Calivas started at the Apple Southpoint store in Durham, North Carolina in March 2013. His colleagues laughed when he’d arrived in the morning with multiple changes of clothes (he went on a six-mile run up the American Tobacco Trail on his lunch break) and healthy snacks (he was on the keto diet and carried around two 64oz water bottles). “He always had so many bags,” Bailey remembers.
Calivas had his demons. His mother had died when he was young; he’d never really known his father. But his job at the Apple Store grounded him. It gave him a sense of dignity and purpose.
Then the store hired a new manager: a whip smart, data-driven woman. According to Bailey and another former colleague, if you were on her good side, you could get a good schedule, a special project, a promotion. But if you weren’t? “You’d be punished in the most strategic ways possible,” the former colleague says.
By all accounts, Mark Calivas was never on her good side. “She hated him, she told me,” the former colleague explains. “She just would constantly talk about how Mark wasn’t good enough, Mark wasn’t special, don’t give that opportunity to Mark because he hasn’t earned it, even though he had done everything to earn it.”
Over the years working under the manager, Calivas’ confidence started to wane. He felt trapped — intimidated and bullied by her behavior, according to his close friends. In 2021, he took medical leave to cope with his depression.
Bailey and two former colleagues say there have been multiple HR complaints filed against the manager (Apple would not confirm the complaints). But nothing ever seemed to change. “I filed three, maybe four complaints myself,” one of the former colleagues says. “I participated in at least six investigations.” Eventually, employees lost hope that anyone at Apple’s corporate office would hold the woman accountable.
In response to a request for comment from The Verge, Apple spokesperson Nick Leahy said: “We are and have always been deeply committed to creating and maintaining a positive and inclusive workplace.
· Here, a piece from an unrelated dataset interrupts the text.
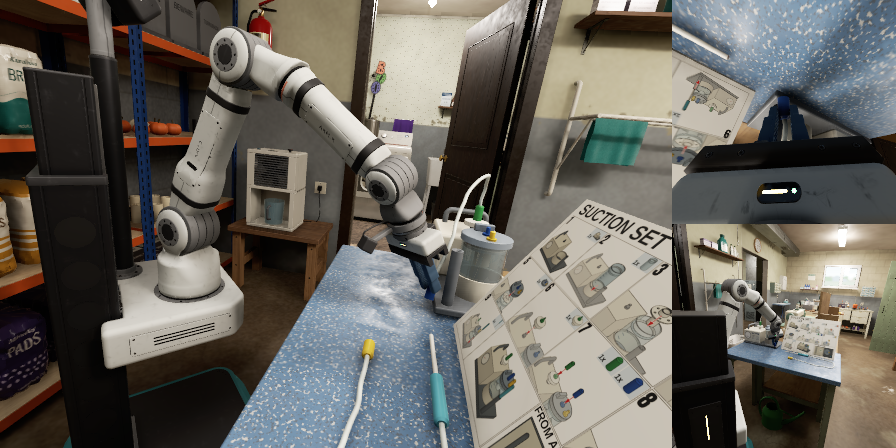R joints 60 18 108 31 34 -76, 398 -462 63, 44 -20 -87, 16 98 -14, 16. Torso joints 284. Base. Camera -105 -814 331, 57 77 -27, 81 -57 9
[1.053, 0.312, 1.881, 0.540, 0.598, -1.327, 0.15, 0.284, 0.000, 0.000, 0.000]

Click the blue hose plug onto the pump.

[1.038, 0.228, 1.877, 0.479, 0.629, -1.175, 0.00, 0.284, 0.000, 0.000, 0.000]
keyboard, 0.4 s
We take all concerns seriously and we thoroughly investigate whenever a concern is raised and, out of respect for the privacy of any individuals involved, we do not discuss specific employee matters.”
The story illustrates a potentially widespread problem for Apple’s frontline workers. When something goes wrong — a bad manager, a missed paycheck, an untenable onslaught of work — many say they have no one to turn to for help. “Corporate makes decisions based on what they think will work in the stores without talking to people who work in the stores,” a former colleague says.
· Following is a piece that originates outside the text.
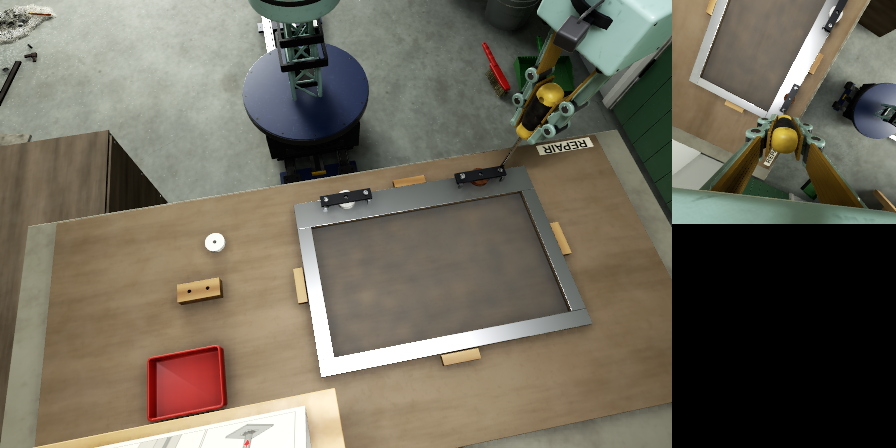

This struggle echoes a complaint made by some employees in Cupertino, who’ve said that the employee relations team — Apple’s version of human resources — is more concerned with protecting the company than its workforce.
But hourly workers at Apple may have it even worse. The employees who spoke to The Verge say that while the company is hyper concerned with customers, it treats its retail and customer service staff as an afterthought.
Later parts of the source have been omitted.